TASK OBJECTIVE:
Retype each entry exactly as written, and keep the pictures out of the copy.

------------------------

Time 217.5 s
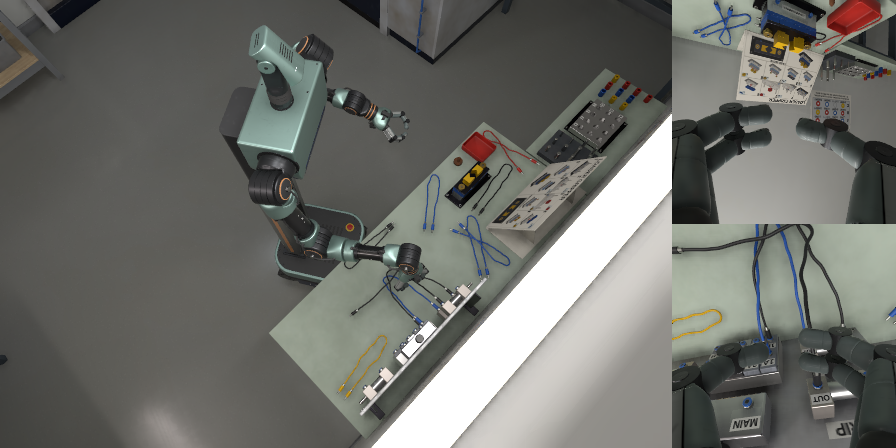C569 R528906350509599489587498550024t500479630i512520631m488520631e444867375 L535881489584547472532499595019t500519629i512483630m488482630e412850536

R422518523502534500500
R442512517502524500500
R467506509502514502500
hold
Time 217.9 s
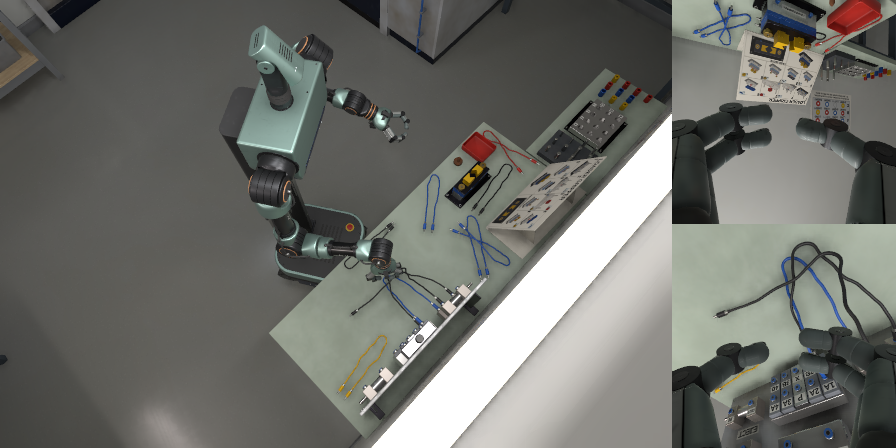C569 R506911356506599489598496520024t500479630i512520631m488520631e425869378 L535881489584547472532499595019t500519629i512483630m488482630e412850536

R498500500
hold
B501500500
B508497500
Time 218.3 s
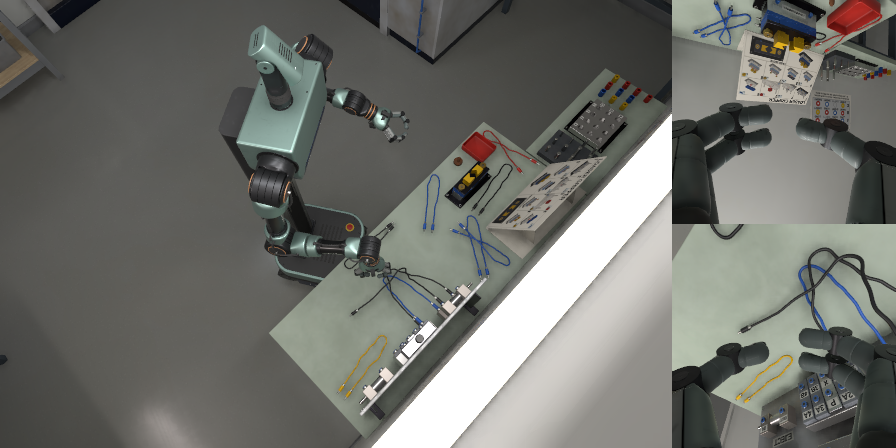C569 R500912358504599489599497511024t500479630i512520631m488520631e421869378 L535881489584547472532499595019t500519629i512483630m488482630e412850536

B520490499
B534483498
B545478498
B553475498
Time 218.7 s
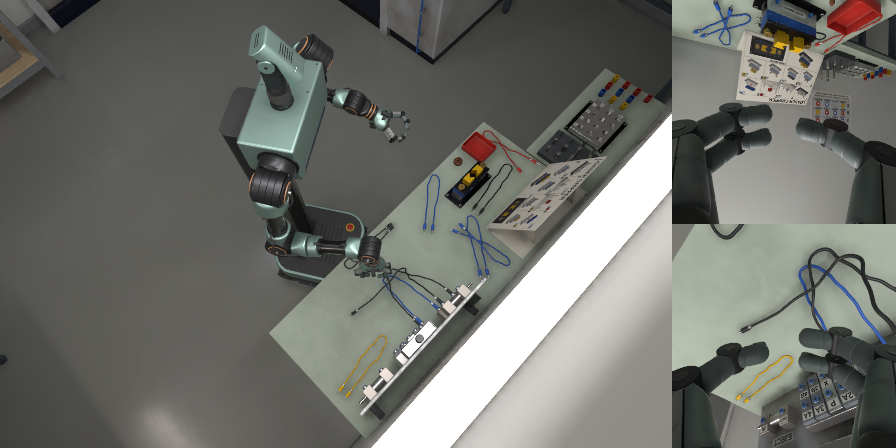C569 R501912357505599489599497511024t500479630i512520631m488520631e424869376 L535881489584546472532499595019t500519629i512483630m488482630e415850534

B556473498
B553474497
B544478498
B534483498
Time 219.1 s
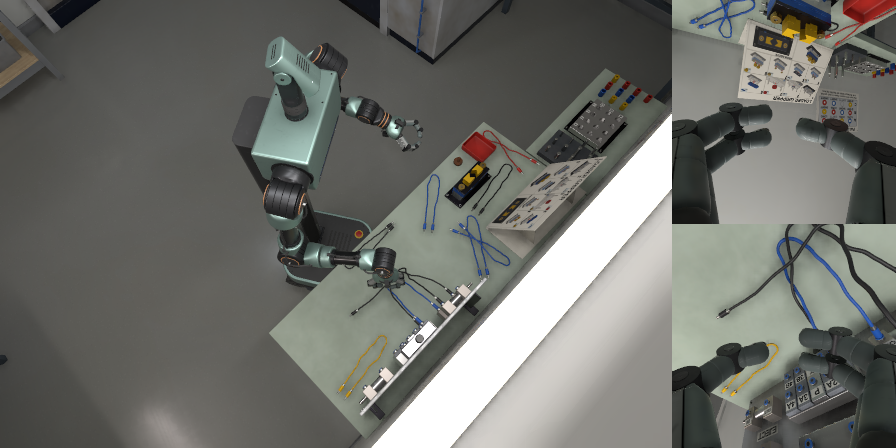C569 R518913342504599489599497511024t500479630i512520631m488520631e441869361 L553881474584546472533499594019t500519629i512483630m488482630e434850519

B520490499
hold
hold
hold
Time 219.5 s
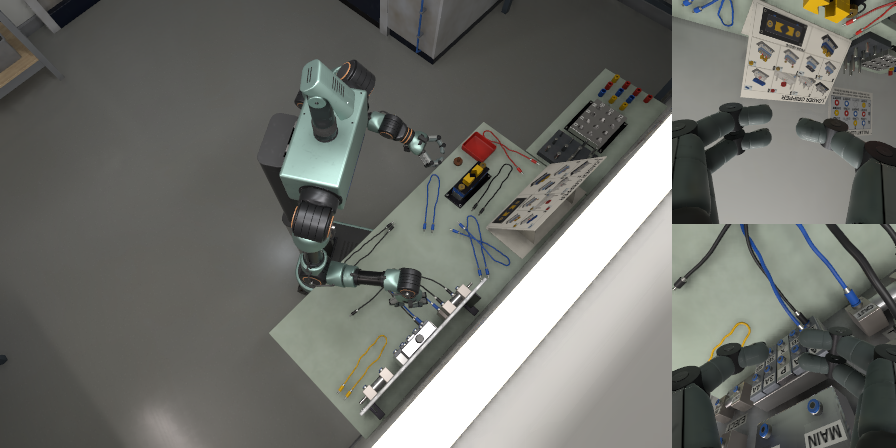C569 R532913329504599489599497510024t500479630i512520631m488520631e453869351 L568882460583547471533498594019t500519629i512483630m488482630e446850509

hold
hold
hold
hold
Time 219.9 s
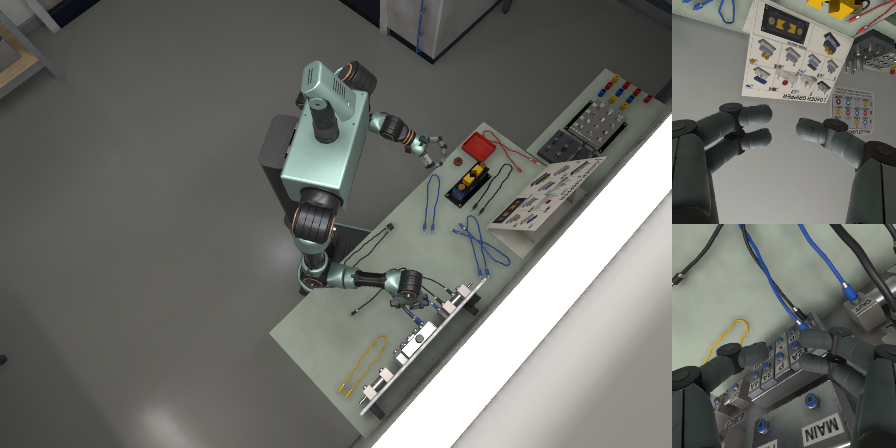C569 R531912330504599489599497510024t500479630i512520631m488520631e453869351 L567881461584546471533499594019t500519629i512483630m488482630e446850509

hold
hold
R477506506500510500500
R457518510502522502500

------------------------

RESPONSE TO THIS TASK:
Time 217.5 s
C569 R528906350509599489587498550024t500479630i512520631m488520631e444867375 L535881489584547472532499595019t500519629i512483630m488482630e412850536

R422518523502534500500
R442512517502524500500
R467506509502514502500
hold
Time 217.9 s
C569 R506911356506599489598496520024t500479630i512520631m488520631e425869378 L535881489584547472532499595019t500519629i512483630m488482630e412850536

R498500500
hold
B501500500
B508497500
Time 218.3 s
C569 R500912358504599489599497511024t500479630i512520631m488520631e421869378 L535881489584547472532499595019t500519629i512483630m488482630e412850536

B520490499
B534483498
B545478498
B553475498
Time 218.7 s
C569 R501912357505599489599497511024t500479630i512520631m488520631e424869376 L535881489584546472532499595019t500519629i512483630m488482630e415850534

B556473498
B553474497
B544478498
B534483498
Time 219.1 s
C569 R518913342504599489599497511024t500479630i512520631m488520631e441869361 L553881474584546472533499594019t500519629i512483630m488482630e434850519

B520490499
hold
hold
hold
Time 219.5 s
C569 R532913329504599489599497510024t500479630i512520631m488520631e453869351 L568882460583547471533498594019t500519629i512483630m488482630e446850509

hold
hold
hold
hold
Time 219.9 s
C569 R531912330504599489599497510024t500479630i512520631m488520631e453869351 L567881461584546471533499594019t500519629i512483630m488482630e446850509

hold
hold
R477506506500510500500
R457518510502522502500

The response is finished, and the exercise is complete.